Jeff: I've got the key to the gates of paradise... but I've got too many legs!

  • Subverted in an episode of The Big Bang Theory, which hinges around a single, simple, fully successful white lie told by Leonard to Penny about not attending a play she was the lead in (due to her horrific singing). Sheldon then (once more) assumes that the rest of the world thinks like him, and proceeds to create an overly intricate series of lies involving a fictional drug-addict cousin (with backstory and a series of internet pages) because it is, in his opinion, 'airtight'. It actually works perfectly, but Leonard leaves to watch a video of Penny's performance (and singing) in the play because it's the lesser option to watching Sheldon argue with the Theater/Physics double major he hired to play the part of 'Lee', Sheldon's fake drug-addict cousin, who at this point is trying to work adolescent abuse at the hands of a priest into Lee's backstory. The lie never crashes.
  • Played with in the American version of The Office, in which Michael Scott's initial lies are always painfully obvious to everyone, but he nonetheless tries to support them with more lies and stall tactics, each more transparent and pathetic than the last.
  • Frasier had a lot of these, and hung a lampshade on it by having Daphne suggest (during one between Frasier and Niles in "Rivals") that they just agree to sit the other down and have one open, frank conversation. Frasier shoots her down.
    • Subverted, however, in one episode where Daphne's ex-boyfriend re-enters her life, clearly itching to propose marriage to her despite their five-year separation. In desperation to let him down gently, Daphne claims that she's married to Niles. Over the course of the episode, Frasier's apartment becomes Daphne and Niles', Frasier becomes the infertile husband of Roz, who becomes Maris, and Martin becomes an ex-astronaut. Incredibly, despite the complete implausibility of everything he's being told (thanks to Martin who - annoyed at being patronised - has delighted in making things much more complicated than they have to be), Daphne's boyfriend believes every single word he's told, and eventually storms out not because he discovers the truth, but because he's become so convinced by their lies that he's convinced they're all horrible people. Leads to this classic line of dialogue:

Daphne: Wait! You don't understand! We're not the horrible people you think we are!
Frasier: No! The truth is, we've been lying to you all night!

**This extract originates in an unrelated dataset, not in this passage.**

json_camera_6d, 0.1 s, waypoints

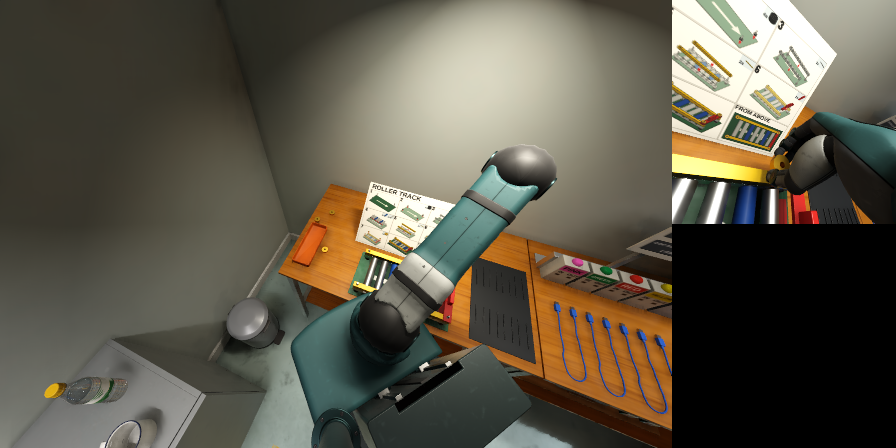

    • They eventually lampshade their use of the trope in the 10th season episode "Daphne Does Dinner". The episodes starts at the crash of one of these plots, and although we never get to see it, it apparently involved Frasier having Tourette syndrome, flaming kababs, a burning Toupée, Martin as an Italian count, and a goat in the kitchen. In a rare case of Genre Savviness Daphne claims that the constant party complications comes from the involvement of the titular character(and his brother), and decides to to ban him from any involvement in the party she's planning. When her party ends up just as badly, the Crane family takes it as a rite of passage to become a Crane.
  • Happens often in The Worst Week of My Life. If Howard ever tells a lie—even if it's a small, little white one—things will rapidly get out of hand and collapse in on him at the worst possible moment. It's just one of the many ways in which the universe is determined to make him suffer by refusing to let him get away with anything.
  • Subverted in an episode of Star Trek: Deep Space Nine where Garak notes the true fault behind a Fawlty Towers Plot collapse: "don't tell the same lie twice!"
  • An episode of Not Going Out did this, with Lee and Tim having to make up more and more ridiculous lies, culminating in this (slightly paraphrased) quote:

Lucy: What lesson have you learned?
Lee: To always be honest and truthful. Now, get out there and pretend I'm blind, Tim's disabled, Daisy has amnesia and you've got Tourette's.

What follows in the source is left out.